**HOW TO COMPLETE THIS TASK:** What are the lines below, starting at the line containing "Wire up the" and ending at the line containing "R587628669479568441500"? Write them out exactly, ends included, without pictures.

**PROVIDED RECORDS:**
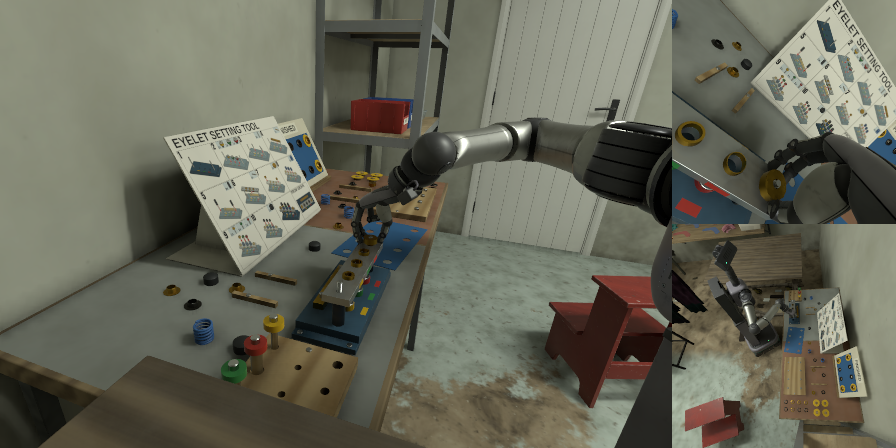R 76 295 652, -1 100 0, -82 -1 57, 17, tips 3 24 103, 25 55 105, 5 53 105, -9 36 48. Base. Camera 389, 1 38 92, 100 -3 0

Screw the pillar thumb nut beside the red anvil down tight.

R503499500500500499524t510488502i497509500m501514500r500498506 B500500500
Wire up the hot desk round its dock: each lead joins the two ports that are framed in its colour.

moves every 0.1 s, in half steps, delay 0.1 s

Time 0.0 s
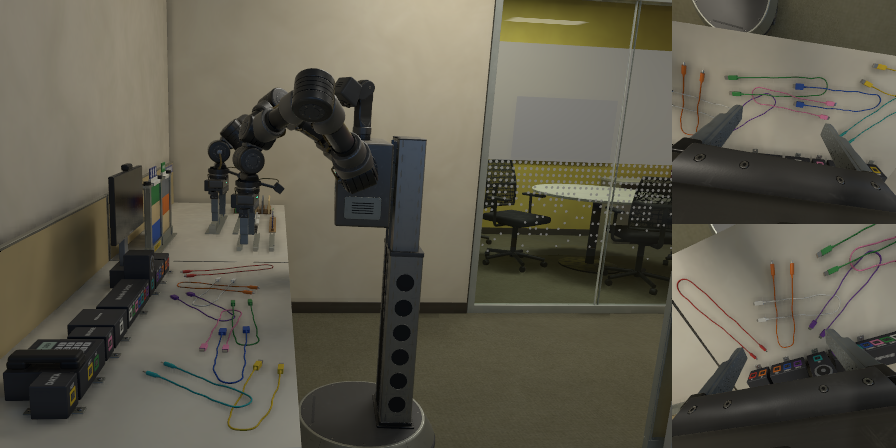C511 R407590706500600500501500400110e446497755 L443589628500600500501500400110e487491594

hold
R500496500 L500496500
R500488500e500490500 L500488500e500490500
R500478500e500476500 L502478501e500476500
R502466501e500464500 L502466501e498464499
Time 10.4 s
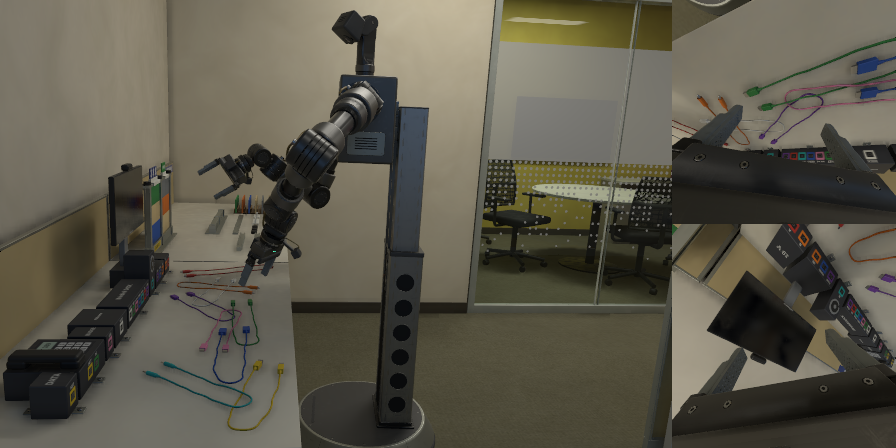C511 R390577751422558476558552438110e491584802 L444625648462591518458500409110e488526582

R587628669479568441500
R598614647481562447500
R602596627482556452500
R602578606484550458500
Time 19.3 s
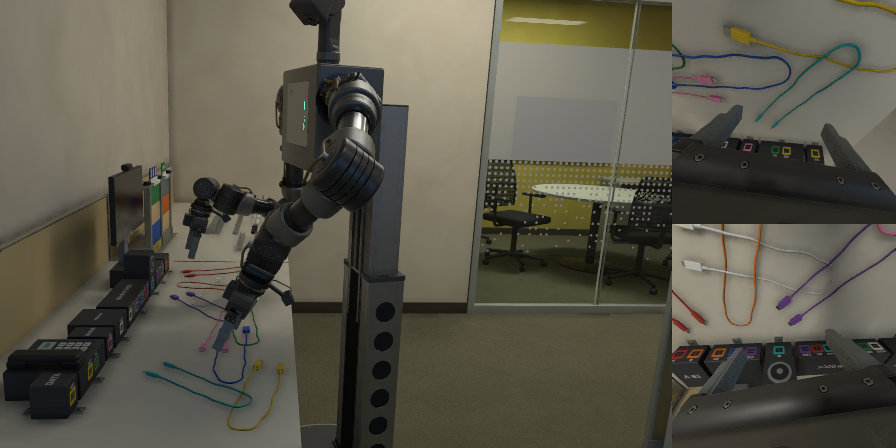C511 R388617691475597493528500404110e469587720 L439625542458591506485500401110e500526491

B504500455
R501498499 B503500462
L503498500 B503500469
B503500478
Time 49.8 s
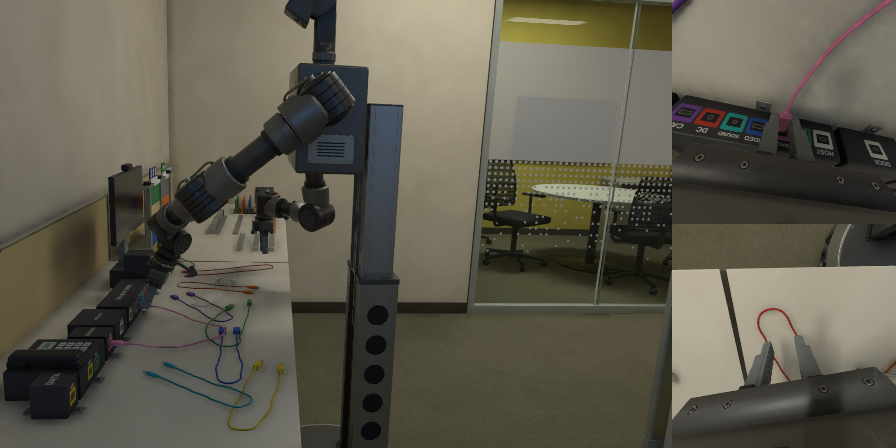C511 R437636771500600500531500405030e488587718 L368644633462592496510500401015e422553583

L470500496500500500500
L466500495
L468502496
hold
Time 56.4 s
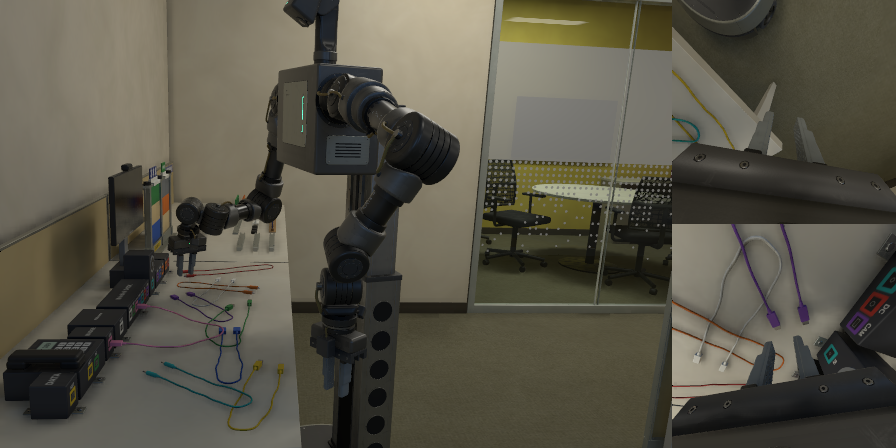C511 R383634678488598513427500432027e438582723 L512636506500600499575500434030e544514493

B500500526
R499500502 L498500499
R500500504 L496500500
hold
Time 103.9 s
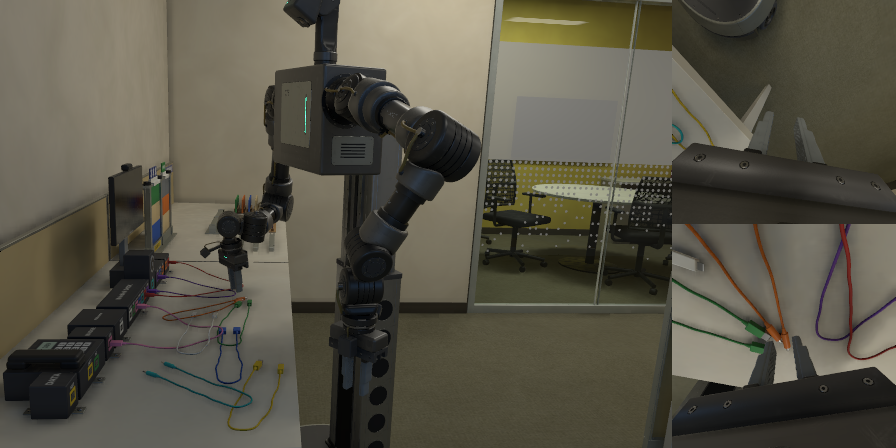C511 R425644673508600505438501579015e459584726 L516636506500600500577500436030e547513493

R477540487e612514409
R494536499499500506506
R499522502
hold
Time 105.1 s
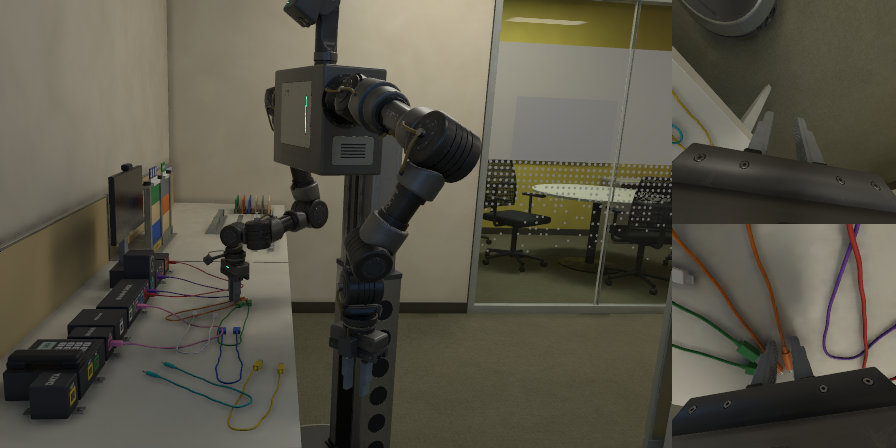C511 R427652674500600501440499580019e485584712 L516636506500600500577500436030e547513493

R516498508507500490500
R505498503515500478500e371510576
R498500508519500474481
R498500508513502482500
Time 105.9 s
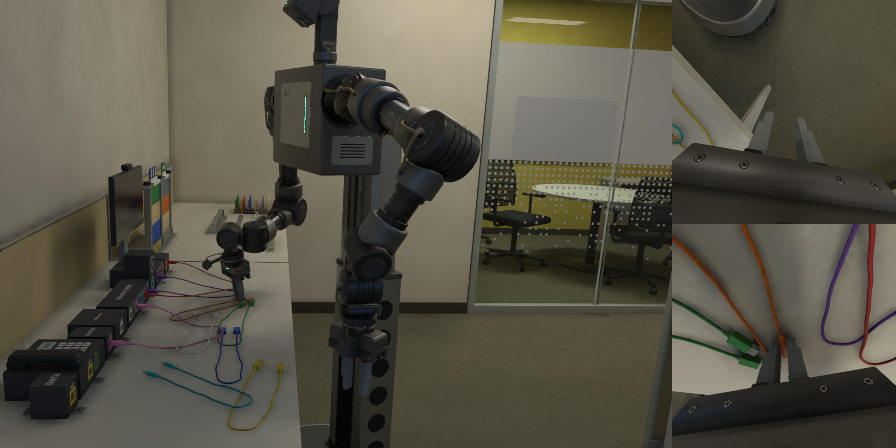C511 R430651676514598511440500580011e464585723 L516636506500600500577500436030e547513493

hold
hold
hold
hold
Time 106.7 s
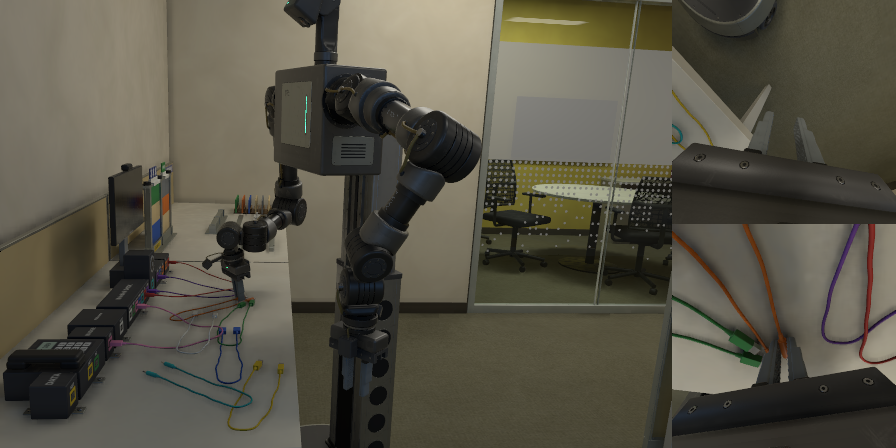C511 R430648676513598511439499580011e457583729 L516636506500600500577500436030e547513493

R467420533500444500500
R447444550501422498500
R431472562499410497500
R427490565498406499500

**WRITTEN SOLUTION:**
Wire up the hot desk round its dock: each lead joins the two ports that are framed in its colour.

moves every 0.1 s, in half steps, delay 0.1 s

Time 0.0 s
C511 R407590706500600500501500400110e446497755 L443589628500600500501500400110e487491594

hold
R500496500 L500496500
R500488500e500490500 L500488500e500490500
R500478500e500476500 L502478501e500476500
R502466501e500464500 L502466501e498464499
Time 10.4 s
C511 R390577751422558476558552438110e491584802 L444625648462591518458500409110e488526582

R587628669479568441500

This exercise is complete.